Дюрталь, уставший от богемы, с легкостью и простодушием рассыпающей ни к чему не обязывающие авансы, был покорен этим человеком, умеющим держаться строго, порою жестко.
Эта тяга переросла в дружбу, оправдавшую себя даже на самом первом, поверхностном уровне. Удивительно было то, что де Герми, склонный скорее к эксцентрическим знакомствам, с симпатией отнесся к Дюрталю, несмотря на то, что в его душе не было и следа первобытного хаоса и внутренне он был далек от мятежного пристрастия к крайностям. Возможно, де Герми нуждался иногда в более разреженной атмосфере, да и вряд ли он мог вести дискуссии на литературные темы со своими обычными собеседниками, способными взахлеб обсуждать лишь свои изобретения, свой гений и свою науку.
Подобно Дюрталю, почувствовавшему себя одиноко среди своих собратьев, де Герми ничего не ждал ни от медицины, к которой он относился с пренебрежением, ни от многочисленных специалистов, которых он усердно посещал.
Это была встреча двух людей, оказавшихся на одном и том же рубеже. Эта связь носила сначала оборонительный характер, но потом окрепла. Они перешли на «ты», окончательно убедившись в прочности отношений. Дюрталь был очень одинок. Его родные умерли, друзья юности переженились или просто канули куда-то. Вступив на литературное поприще, он жил в полном уединении. Де Герми вдохнул свежие силы в его повседневность, растормошил закостеневший уклад жизни. Он завалил его обильным уловом сенсаций, возродил его способность дружить, привел к нему одного из своих приятелей.

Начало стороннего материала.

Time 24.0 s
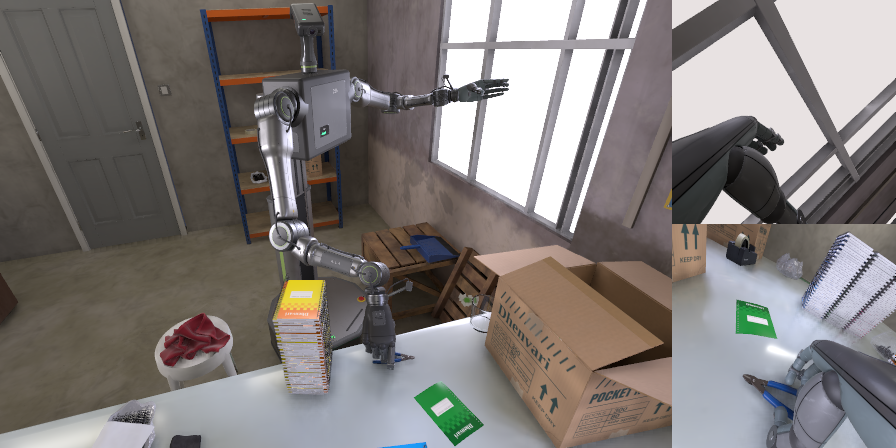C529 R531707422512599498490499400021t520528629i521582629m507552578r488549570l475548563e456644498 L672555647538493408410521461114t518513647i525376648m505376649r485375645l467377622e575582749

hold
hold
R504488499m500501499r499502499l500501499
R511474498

Де Герми много говорил об этом человеке, который, по его представлениям, должен был понравиться Дюрталю. В конце концов де Герми заявил, что хочет познакомить с ним Дюрталя: «Он любит твои книги и будет рад встретиться с тобой. Ты упрекаешь меня за то, что я общаюсь исключительно с темными личностями. Тебе придется признать, что Карекс в своем роде уникален. Он умный, искренний католик, не знающий ни зависти, ни ненависти».
III
Дюрталь принадлежал к тому легиону одиноких мужчин, которые приглашают консьержа для уборки комнат. Ему самому приходилось вникать в то, сколько масла пожирают лампы, чтобы тусклым светом освещать помещение; только он знал, сколько бутылок коньяка понапрасну пылится в шкафу, теряя свой аромат и вкус. Подобно другим холостякам, он привык к тому, что приветливый уют постели очень скоро оборачивается сварливостью смятого белья, к которому благоговейно не прикасается консьерж. Он приспособился к необходимости самому позаботиться о чистоте стакана, в который он наливает воду, о том, чтобы не гас огонь, у которого можно согреться в холодную погоду.

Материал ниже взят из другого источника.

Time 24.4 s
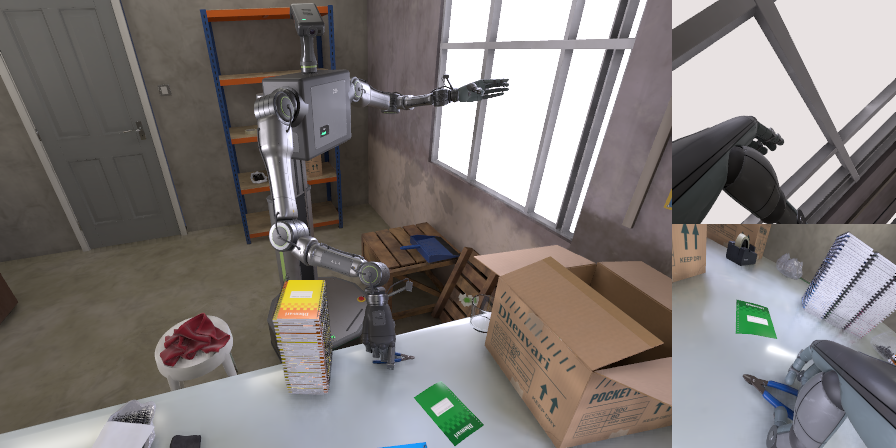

Консьерж, к помощи которого прибегал Дюрталь, был уже далеко не молод. Его горячее дыхание, оседавшее на усах, было пропитано устойчивым, крепким винным запахом. Он отвечал полной невозмутимостью и благодушием инертности на требования Дюрталя, настаивавшего на том, чтобы комнаты убирались каждое утро в одно и то же время.
Его бесстрастие не могли поколебать ни угрозы, ни оскорбления, ни мольбы, ни отмена чаевых. Папаша Рато снимал фуражку, чесал в затылке, дрогнувшим голосом признавал свою вину и на другой день заявлялся в совершенно неурочное время.
«Вот скотина», — кипел Дюрталь. Он посмотрел на часы и в ту же секунду услышал, что ключ поворачивается в замке. В этот раз консьерж надумал нанести ему визит в три часа дня.